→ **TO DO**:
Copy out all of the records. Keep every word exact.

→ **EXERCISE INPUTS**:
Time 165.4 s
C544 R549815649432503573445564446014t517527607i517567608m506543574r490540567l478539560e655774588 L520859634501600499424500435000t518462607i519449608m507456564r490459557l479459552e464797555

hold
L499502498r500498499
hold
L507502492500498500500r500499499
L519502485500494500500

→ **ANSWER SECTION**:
Time 165.4 s
C544 R549815649432503573445564446014t517527607i517567608m506543574r490540567l478539560e655774588 L520859634501600499424500435000t518462607i519449608m507456564r490459557l479459552e464797555

hold
L499502498r500498499
hold
L507502492500498500500r500499499
L519502485500494500500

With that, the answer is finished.